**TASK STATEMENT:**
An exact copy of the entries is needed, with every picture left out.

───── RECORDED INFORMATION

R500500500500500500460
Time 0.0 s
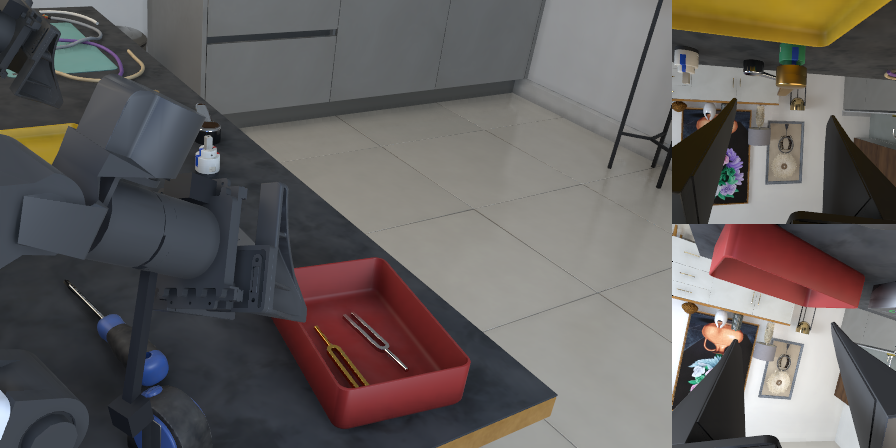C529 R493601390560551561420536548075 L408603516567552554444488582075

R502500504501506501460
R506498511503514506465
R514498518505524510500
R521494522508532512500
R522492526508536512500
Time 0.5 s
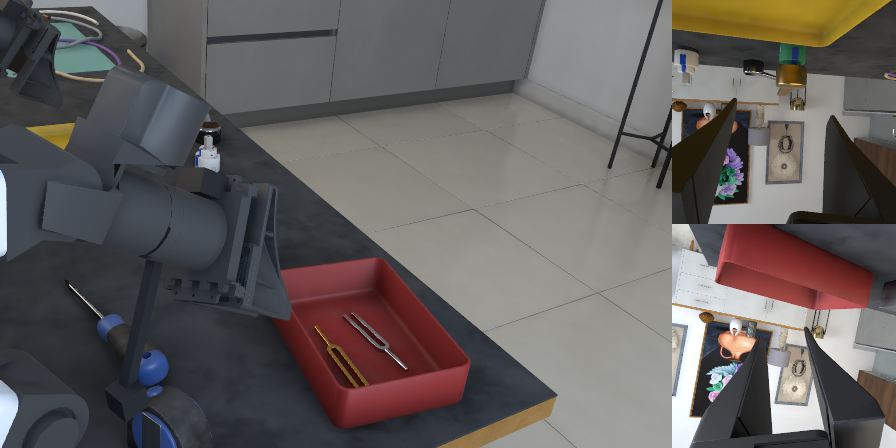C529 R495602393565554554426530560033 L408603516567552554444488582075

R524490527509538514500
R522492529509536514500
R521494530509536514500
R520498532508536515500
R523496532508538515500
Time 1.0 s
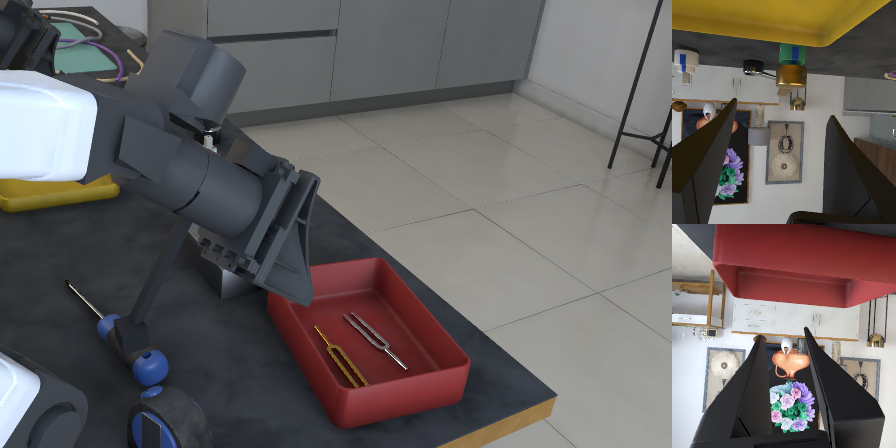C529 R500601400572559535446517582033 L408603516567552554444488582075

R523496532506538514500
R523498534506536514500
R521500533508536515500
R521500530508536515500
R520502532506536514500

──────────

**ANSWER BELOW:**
R500500500500500500460
Time 0.0 s
C529 R493601390560551561420536548075 L408603516567552554444488582075

R502500504501506501460
R506498511503514506465
R514498518505524510500
R521494522508532512500
R522492526508536512500
Time 0.5 s
C529 R495602393565554554426530560033 L408603516567552554444488582075

R524490527509538514500
R522492529509536514500
R521494530509536514500
R520498532508536515500
R523496532508538515500
Time 1.0 s
C529 R500601400572559535446517582033 L408603516567552554444488582075

R523496532506538514500
R523498534506536514500
R521500533508536515500
R521500530508536515500
R520502532506536514500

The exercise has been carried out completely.